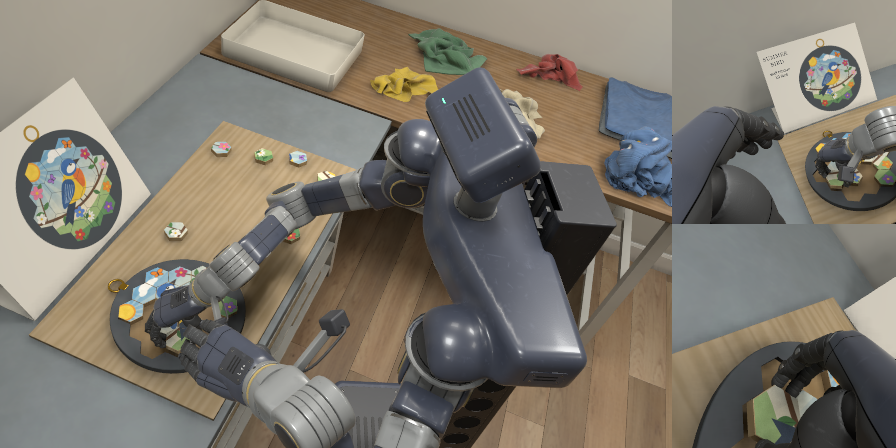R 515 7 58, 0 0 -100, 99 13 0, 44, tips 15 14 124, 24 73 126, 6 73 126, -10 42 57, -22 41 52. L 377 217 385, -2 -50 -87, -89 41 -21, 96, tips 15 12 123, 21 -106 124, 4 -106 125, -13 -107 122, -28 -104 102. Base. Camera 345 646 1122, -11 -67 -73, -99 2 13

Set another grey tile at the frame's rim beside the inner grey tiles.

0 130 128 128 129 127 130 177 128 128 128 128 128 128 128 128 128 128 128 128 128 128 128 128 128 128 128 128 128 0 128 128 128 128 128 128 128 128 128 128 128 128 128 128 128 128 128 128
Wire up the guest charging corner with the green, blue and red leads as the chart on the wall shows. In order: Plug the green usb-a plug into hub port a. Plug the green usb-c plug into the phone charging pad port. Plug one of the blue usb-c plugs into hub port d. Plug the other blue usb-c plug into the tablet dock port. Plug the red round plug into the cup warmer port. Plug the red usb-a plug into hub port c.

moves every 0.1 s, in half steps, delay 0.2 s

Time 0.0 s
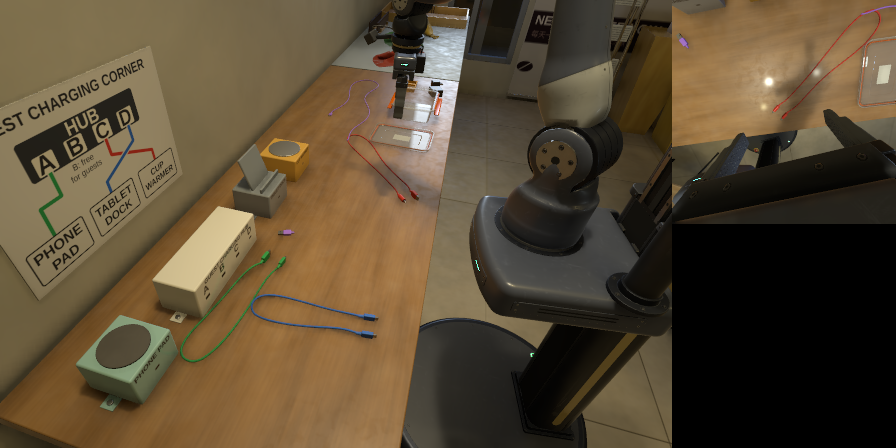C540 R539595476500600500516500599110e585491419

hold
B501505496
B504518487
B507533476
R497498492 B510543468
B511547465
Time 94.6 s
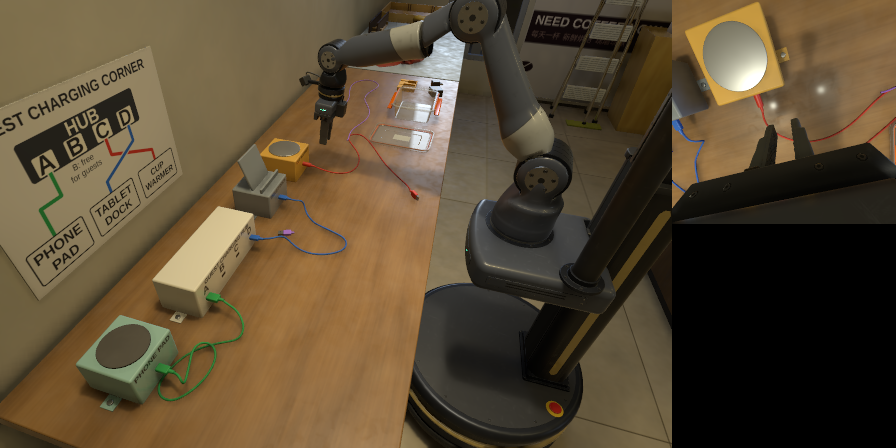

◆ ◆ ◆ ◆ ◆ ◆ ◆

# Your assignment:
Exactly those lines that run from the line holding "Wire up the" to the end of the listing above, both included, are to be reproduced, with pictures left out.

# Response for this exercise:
Wire up the guest charging corner with the green, blue and red leads as the chart on the wall shows. In order: Plug the green usb-a plug into hub port a. Plug the green usb-c plug into the phone charging pad port. Plug one of the blue usb-c plugs into hub port d. Plug the other blue usb-c plug into the tablet dock port. Plug the red round plug into the cup warmer port. Plug the red usb-a plug into hub port c.

moves every 0.1 s, in half steps, delay 0.2 s

Time 0.0 s
C540 R539595476500600500516500599110e585491419

hold
B501505496
B504518487
B507533476
R497498492 B510543468
B511547465
Time 94.6 s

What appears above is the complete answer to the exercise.